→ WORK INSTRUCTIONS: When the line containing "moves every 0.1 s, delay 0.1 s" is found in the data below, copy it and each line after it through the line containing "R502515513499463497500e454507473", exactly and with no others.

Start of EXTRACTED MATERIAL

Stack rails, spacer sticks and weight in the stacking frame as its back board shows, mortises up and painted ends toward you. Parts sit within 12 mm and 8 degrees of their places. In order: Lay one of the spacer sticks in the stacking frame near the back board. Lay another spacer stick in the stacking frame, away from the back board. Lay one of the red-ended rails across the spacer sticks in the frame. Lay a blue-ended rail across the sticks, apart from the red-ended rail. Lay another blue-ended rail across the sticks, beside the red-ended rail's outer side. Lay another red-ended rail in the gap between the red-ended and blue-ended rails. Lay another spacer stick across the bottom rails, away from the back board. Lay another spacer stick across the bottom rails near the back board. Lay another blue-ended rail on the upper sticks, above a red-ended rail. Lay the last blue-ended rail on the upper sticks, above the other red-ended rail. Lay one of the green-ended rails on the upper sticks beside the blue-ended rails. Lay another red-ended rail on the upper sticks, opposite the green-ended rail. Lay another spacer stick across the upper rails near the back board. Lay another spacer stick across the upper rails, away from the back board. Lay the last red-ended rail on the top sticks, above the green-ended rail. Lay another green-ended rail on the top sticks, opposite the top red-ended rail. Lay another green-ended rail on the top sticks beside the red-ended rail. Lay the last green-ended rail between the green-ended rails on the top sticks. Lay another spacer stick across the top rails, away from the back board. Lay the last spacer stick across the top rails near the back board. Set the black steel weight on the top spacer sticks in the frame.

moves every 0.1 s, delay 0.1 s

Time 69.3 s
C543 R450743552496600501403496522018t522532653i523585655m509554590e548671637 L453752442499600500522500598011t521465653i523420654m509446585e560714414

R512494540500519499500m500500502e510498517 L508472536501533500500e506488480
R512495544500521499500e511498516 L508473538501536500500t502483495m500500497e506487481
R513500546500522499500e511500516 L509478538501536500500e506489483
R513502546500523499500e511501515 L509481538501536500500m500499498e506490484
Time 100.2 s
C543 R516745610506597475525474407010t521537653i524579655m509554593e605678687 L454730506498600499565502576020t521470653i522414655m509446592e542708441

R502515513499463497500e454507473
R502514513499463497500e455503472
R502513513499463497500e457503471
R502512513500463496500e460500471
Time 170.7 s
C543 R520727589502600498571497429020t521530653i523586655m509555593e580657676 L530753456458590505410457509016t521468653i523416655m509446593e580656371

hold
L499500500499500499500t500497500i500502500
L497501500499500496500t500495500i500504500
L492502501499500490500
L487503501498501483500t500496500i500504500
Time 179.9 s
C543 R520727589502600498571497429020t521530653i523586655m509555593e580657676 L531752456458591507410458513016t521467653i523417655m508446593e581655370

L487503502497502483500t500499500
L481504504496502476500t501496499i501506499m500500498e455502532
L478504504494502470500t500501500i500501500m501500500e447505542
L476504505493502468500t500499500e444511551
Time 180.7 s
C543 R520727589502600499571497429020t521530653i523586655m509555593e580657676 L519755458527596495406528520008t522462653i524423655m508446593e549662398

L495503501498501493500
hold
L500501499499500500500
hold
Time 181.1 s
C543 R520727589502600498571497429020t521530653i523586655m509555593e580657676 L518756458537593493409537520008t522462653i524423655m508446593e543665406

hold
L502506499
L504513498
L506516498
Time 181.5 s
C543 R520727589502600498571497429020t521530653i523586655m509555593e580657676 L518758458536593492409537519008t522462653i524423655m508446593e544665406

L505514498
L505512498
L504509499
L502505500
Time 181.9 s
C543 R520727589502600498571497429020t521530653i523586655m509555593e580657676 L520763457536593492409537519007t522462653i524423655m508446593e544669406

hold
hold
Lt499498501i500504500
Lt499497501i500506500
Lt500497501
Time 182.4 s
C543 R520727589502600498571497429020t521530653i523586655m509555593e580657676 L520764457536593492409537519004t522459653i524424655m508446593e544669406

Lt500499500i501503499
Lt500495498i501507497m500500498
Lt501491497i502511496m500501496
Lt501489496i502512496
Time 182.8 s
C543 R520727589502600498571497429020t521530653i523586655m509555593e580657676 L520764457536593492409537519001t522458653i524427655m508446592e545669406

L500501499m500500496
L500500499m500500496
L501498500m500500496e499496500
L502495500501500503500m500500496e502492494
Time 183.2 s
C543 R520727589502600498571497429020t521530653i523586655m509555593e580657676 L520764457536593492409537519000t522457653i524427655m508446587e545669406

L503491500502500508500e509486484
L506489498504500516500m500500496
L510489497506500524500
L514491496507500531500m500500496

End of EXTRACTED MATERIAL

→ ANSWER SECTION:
moves every 0.1 s, delay 0.1 s

Time 69.3 s
C543 R450743552496600501403496522018t522532653i523585655m509554590e548671637 L453752442499600500522500598011t521465653i523420654m509446585e560714414

R512494540500519499500m500500502e510498517 L508472536501533500500e506488480
R512495544500521499500e511498516 L508473538501536500500t502483495m500500497e506487481
R513500546500522499500e511500516 L509478538501536500500e506489483
R513502546500523499500e511501515 L509481538501536500500m500499498e506490484
Time 100.2 s
C543 R516745610506597475525474407010t521537653i524579655m509554593e605678687 L454730506498600499565502576020t521470653i522414655m509446592e542708441

R502515513499463497500e454507473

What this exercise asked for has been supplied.